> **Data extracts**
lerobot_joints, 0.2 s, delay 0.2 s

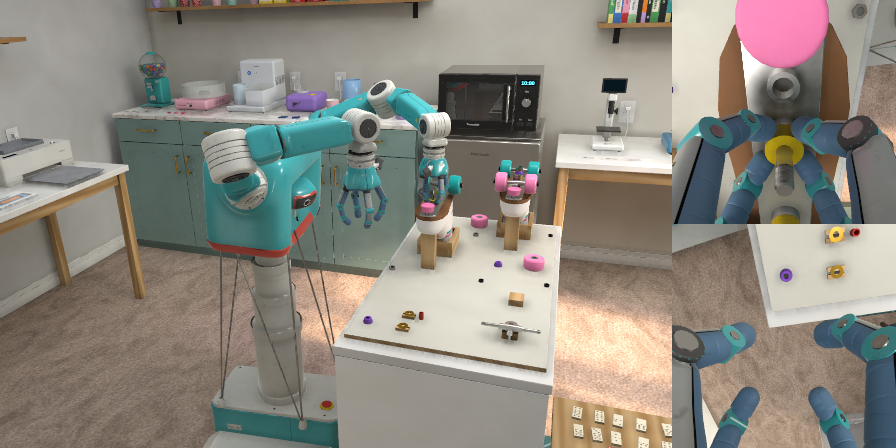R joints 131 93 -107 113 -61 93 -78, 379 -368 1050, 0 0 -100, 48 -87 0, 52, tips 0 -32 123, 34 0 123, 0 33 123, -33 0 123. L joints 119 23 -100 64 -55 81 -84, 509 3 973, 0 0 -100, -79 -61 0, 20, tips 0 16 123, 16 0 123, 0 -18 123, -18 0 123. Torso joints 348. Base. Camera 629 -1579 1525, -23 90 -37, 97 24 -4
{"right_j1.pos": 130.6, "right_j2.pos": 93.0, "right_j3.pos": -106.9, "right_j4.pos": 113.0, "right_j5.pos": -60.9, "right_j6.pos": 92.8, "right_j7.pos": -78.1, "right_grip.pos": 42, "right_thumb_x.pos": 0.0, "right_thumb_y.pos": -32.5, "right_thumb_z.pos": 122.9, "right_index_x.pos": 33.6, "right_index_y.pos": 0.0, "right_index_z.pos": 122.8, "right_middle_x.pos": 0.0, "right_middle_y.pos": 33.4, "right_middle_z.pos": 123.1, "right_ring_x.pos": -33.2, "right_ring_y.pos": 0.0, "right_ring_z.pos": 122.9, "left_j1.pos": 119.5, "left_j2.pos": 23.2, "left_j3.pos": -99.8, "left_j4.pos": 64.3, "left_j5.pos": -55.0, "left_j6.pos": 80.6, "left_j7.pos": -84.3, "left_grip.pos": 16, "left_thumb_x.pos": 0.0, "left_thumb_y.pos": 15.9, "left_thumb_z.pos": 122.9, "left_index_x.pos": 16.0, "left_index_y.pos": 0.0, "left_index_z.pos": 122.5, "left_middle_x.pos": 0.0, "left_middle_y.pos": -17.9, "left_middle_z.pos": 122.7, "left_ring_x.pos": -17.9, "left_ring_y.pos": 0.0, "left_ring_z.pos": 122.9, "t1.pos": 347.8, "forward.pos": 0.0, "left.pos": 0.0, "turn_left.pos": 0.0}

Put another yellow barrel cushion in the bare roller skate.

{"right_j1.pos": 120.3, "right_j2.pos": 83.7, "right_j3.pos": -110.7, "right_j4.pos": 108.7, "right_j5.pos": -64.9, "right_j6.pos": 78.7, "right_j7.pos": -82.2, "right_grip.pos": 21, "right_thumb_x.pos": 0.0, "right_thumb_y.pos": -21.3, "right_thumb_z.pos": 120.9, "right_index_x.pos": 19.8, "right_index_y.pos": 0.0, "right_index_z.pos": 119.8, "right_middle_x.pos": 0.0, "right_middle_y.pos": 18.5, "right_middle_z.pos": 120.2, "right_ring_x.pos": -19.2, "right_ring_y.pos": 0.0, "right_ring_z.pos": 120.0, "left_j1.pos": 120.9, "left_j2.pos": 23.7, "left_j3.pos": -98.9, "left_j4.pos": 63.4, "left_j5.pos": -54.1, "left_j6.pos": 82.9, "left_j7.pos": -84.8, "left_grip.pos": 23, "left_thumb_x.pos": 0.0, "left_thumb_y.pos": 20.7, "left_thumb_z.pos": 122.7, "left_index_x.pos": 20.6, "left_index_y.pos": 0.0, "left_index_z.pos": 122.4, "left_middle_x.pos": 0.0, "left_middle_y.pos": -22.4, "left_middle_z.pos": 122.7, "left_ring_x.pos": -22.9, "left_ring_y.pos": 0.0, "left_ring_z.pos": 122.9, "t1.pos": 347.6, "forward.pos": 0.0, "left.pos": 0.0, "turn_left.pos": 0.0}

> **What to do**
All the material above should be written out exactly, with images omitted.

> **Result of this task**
lerobot_joints, 0.2 s, delay 0.2 s

R joints 131 93 -107 113 -61 93 -78, 379 -368 1050, 0 0 -100, 48 -87 0, 52, tips 0 -32 123, 34 0 123, 0 33 123, -33 0 123. L joints 119 23 -100 64 -55 81 -84, 509 3 973, 0 0 -100, -79 -61 0, 20, tips 0 16 123, 16 0 123, 0 -18 123, -18 0 123. Torso joints 348. Base. Camera 629 -1579 1525, -23 90 -37, 97 24 -4
{"right_j1.pos": 130.6, "right_j2.pos": 93.0, "right_j3.pos": -106.9, "right_j4.pos": 113.0, "right_j5.pos": -60.9, "right_j6.pos": 92.8, "right_j7.pos": -78.1, "right_grip.pos": 42, "right_thumb_x.pos": 0.0, "right_thumb_y.pos": -32.5, "right_thumb_z.pos": 122.9, "right_index_x.pos": 33.6, "right_index_y.pos": 0.0, "right_index_z.pos": 122.8, "right_middle_x.pos": 0.0, "right_middle_y.pos": 33.4, "right_middle_z.pos": 123.1, "right_ring_x.pos": -33.2, "right_ring_y.pos": 0.0, "right_ring_z.pos": 122.9, "left_j1.pos": 119.5, "left_j2.pos": 23.2, "left_j3.pos": -99.8, "left_j4.pos": 64.3, "left_j5.pos": -55.0, "left_j6.pos": 80.6, "left_j7.pos": -84.3, "left_grip.pos": 16, "left_thumb_x.pos": 0.0, "left_thumb_y.pos": 15.9, "left_thumb_z.pos": 122.9, "left_index_x.pos": 16.0, "left_index_y.pos": 0.0, "left_index_z.pos": 122.5, "left_middle_x.pos": 0.0, "left_middle_y.pos": -17.9, "left_middle_z.pos": 122.7, "left_ring_x.pos": -17.9, "left_ring_y.pos": 0.0, "left_ring_z.pos": 122.9, "t1.pos": 347.8, "forward.pos": 0.0, "left.pos": 0.0, "turn_left.pos": 0.0}

Put another yellow barrel cushion in the bare roller skate.

{"right_j1.pos": 120.3, "right_j2.pos": 83.7, "right_j3.pos": -110.7, "right_j4.pos": 108.7, "right_j5.pos": -64.9, "right_j6.pos": 78.7, "right_j7.pos": -82.2, "right_grip.pos": 21, "right_thumb_x.pos": 0.0, "right_thumb_y.pos": -21.3, "right_thumb_z.pos": 120.9, "right_index_x.pos": 19.8, "right_index_y.pos": 0.0, "right_index_z.pos": 119.8, "right_middle_x.pos": 0.0, "right_middle_y.pos": 18.5, "right_middle_z.pos": 120.2, "right_ring_x.pos": -19.2, "right_ring_y.pos": 0.0, "right_ring_z.pos": 120.0, "left_j1.pos": 120.9, "left_j2.pos": 23.7, "left_j3.pos": -98.9, "left_j4.pos": 63.4, "left_j5.pos": -54.1, "left_j6.pos": 82.9, "left_j7.pos": -84.8, "left_grip.pos": 23, "left_thumb_x.pos": 0.0, "left_thumb_y.pos": 20.7, "left_thumb_z.pos": 122.7, "left_index_x.pos": 20.6, "left_index_y.pos": 0.0, "left_index_z.pos": 122.4, "left_middle_x.pos": 0.0, "left_middle_y.pos": -22.4, "left_middle_z.pos": 122.7, "left_ring_x.pos": -22.9, "left_ring_y.pos": 0.0, "left_ring_z.pos": 122.9, "t1.pos": 347.6, "forward.pos": 0.0, "left.pos": 0.0, "turn_left.pos": 0.0}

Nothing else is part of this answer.